Mines minister Susan Shabangu survived President Jacob Zuma’s cabinet reshuffle, which kicked off a busy seven days last week, possibly because she has purposefully set about restoring calm to the regulatory environment in South African mining: decrying nationalisation, restructuring minerals legislation she described as ambiguous, rooting out possible corruption.

She’s got my vote. But is it all too late, and are these small victories pyrrhic ones?

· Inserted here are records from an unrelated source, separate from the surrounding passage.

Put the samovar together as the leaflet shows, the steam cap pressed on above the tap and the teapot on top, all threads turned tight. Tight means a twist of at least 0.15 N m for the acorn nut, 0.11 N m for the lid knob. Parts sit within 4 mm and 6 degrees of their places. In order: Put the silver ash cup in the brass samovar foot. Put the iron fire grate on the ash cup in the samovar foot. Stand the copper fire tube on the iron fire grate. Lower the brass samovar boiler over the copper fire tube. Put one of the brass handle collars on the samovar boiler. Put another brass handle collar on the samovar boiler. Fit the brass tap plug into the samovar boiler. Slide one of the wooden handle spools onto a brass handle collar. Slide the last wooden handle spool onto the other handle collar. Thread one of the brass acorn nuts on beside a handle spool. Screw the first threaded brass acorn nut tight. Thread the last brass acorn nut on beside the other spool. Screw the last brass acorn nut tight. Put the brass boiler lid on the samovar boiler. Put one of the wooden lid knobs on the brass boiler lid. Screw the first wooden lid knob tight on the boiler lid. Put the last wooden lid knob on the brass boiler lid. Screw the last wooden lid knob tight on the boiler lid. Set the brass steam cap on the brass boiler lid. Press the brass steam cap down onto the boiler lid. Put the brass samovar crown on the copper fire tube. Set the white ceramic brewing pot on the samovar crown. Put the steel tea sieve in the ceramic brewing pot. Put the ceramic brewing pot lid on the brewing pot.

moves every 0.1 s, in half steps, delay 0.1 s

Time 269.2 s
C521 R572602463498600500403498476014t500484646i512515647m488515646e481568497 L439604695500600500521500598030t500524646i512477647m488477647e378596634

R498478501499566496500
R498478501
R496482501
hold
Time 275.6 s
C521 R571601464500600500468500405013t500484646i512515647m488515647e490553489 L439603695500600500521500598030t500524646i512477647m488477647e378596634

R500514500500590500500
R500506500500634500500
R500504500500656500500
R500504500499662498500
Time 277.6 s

Mkhwanazi, speaking in his capacity at BHP Billiton SA, conceded the nationalisation debate had sparked “general nervousness’ relating to security of tenure and the consistency of regulation going forward. He thought, however, MIGDETT had “put a cap’ on these fears. I hope he’s right, but the markets have in cruel, ironic fashion turned against South Africa again.

The last time commodity prices burgeoned, South Africa’s mining sector was crocked by the effects of the mining charter, a legislated social and economic transformation that scared off investors. The strength of the rand has made growth in the sector similarly difficult.